Vi è un caso in cui l’acquerugiola si forma all’interno del fornello. Qui è più difficile raddrizzare la pipata perché il tabacco, assorbendo l’umidità, si impregna. Il guaio sta nella difficoltà, o nella cattiva abitudine di non fumare il tabacco fino in fondo e nella conseguente formazione della crosta solo nei ¾ superiori del fornello. A lungo andare, si finisce per formare una “vaschetta” alla base del camino, passando nella quale il fumo espandendosi condensa e, quel che è peggio, lo fa in un’area occupata dal tabacco. Il palliativo è infilare uno scovolino morbido (senza smontare il bocchino!) fino al fornello, sperando che questo assorba l’umidità: per qualche minuto non si sentirà più “la raganella cantare”, ma il sapore sarà irrimediabilmente compromesso. Il consiglio è fumare tutto il tabacco fino in fondo per ottenere uno sviluppo uniforme dell’incrostazione.

Il percorso forzato del fumo è strettamente connesso alla pipa curva. Qui la via è a forma di “S”, più o meno accentuata, e necessariamente si produce più condensazione. Quindi adotteremo maggiormente le note precauzioni del fumare lento e rotondo, seguendo la combustione del tabacco con un intervento più frequente e deciso del pigino.

L’ultimo punto, quello degli sbalzi di temperatura, ci porta innanzitutto ad eliminare quei pessimi filtri in metallo che sono sempre più freddi del flusso del fumo e che pertanto danno vita al fenomeno della condensazione. Il problema della temperatura riguarda più articolatamente la pressione a cui è sottoposta la carota di tabacco e quindi l’opera del pigino. Se la pressione è troppo leggera, per mantenere la pipa accesa si è costretti a tirare di più, surriscaldando il fumo e, di conseguenza, il legno della pipa. D’altro canto, se si pigia troppo, ugualmente si è portati a tirare di più surriscaldando il tabacco, il fumo, il legno e… condensando. Il surriscaldamento del legno ci rimanda a quelle pipe che hanno una struttura parietale del fornello piuttosto sottile, dove le corrette procedure di carica , tiraggio e pressione del pigino sono assolutamente indispensabili.
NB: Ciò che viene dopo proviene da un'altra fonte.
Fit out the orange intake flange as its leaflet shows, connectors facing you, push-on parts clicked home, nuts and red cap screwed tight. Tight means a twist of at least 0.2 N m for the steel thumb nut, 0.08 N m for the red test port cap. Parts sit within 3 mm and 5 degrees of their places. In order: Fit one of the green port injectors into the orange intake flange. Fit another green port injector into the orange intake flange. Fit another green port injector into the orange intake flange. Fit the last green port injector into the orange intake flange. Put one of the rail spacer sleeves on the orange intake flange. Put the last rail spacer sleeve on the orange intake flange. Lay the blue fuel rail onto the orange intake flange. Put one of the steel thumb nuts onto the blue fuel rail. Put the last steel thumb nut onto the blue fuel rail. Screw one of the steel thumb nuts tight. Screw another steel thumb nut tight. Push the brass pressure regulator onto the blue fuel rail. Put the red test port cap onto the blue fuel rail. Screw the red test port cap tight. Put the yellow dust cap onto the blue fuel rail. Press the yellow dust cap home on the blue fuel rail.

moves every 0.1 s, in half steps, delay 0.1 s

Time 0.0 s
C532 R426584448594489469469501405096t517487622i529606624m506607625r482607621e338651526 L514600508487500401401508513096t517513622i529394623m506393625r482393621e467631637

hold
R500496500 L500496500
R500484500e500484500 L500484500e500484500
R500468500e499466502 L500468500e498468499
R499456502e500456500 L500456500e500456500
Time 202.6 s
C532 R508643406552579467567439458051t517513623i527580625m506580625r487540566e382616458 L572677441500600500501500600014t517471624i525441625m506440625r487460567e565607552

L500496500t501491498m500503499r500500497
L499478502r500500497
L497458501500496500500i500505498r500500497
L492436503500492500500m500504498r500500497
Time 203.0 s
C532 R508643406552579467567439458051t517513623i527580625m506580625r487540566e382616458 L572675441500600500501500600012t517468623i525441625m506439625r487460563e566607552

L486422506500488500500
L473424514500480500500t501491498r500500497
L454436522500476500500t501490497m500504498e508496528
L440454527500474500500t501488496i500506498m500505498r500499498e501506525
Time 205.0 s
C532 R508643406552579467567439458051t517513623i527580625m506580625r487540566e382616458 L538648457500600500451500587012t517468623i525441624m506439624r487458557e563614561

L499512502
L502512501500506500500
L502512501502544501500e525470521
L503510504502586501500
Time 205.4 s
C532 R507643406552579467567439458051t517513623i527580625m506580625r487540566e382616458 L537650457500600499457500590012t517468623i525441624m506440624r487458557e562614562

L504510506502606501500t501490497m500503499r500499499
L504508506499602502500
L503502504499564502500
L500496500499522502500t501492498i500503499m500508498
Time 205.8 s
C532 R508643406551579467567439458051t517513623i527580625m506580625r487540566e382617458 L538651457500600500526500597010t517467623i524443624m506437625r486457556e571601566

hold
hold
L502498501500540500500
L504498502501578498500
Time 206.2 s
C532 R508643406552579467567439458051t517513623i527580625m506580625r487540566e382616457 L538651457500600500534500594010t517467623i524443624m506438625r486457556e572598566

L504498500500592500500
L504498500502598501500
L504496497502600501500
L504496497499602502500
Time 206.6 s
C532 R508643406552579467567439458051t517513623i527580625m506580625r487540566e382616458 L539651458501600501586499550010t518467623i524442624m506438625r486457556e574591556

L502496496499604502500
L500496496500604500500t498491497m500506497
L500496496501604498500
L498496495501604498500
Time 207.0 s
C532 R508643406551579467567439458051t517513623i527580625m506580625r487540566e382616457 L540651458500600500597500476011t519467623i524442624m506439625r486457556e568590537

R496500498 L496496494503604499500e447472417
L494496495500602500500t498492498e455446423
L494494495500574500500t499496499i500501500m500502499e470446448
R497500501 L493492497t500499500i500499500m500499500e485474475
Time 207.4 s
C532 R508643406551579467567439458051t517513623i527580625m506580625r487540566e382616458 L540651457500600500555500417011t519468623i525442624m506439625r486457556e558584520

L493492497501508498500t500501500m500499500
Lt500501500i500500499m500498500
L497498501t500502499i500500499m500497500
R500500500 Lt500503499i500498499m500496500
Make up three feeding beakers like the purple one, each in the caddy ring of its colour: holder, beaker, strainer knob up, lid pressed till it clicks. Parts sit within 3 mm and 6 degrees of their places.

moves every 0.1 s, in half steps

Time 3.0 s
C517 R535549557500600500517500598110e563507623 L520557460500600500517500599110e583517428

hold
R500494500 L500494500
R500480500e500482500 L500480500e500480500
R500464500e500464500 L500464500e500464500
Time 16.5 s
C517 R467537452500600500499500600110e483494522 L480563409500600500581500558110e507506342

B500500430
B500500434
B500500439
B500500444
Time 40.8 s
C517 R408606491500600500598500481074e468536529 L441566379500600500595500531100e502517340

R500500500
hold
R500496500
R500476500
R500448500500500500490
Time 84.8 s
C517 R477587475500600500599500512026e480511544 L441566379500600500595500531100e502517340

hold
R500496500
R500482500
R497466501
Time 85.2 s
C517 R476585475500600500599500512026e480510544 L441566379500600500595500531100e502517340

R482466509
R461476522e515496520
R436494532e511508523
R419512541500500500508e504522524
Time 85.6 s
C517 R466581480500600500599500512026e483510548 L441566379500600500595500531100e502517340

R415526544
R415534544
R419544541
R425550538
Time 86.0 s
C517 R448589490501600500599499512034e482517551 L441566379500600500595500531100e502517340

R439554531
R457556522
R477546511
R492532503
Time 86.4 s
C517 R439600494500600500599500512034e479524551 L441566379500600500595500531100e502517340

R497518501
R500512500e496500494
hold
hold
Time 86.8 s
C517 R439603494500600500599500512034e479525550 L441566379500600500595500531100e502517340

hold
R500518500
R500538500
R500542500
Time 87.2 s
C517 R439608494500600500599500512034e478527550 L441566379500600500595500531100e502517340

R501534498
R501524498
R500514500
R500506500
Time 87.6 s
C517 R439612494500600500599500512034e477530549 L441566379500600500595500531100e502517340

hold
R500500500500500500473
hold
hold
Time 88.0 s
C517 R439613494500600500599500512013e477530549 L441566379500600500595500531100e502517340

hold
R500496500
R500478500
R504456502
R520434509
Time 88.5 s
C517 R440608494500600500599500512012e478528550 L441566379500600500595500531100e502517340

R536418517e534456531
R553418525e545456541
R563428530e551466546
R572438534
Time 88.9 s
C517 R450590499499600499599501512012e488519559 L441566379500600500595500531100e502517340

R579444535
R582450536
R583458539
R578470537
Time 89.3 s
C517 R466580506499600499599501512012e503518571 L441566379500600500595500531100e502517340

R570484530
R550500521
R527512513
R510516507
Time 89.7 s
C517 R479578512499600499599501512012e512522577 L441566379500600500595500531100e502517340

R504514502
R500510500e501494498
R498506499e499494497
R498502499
Non dimentichiamo che usare un tabacco troppo umido può direttamente “mandare in acqua il fumo”; come un tabacco troppo secco, bruciando più velocemente, può rendere il legno incandescente e quindi “fare acqua”.

Ricordiamo ancora che una radica poco stagionata, che quindi non ha avuto il tempo di espellere la propria umidità naturale, è condannata a completare il procedimento di essiccazione in bocca al povero fumatore. E i tempi sono molto lunghi, spesso si preferisce rinunciare.

Infine, una raccomandazione: la pulizia della pipa è fondamentale, anche per un fumo più asciutto!


Smoking numero 4 anno sesto, 1980 /// numero 2 anno decimo 1984.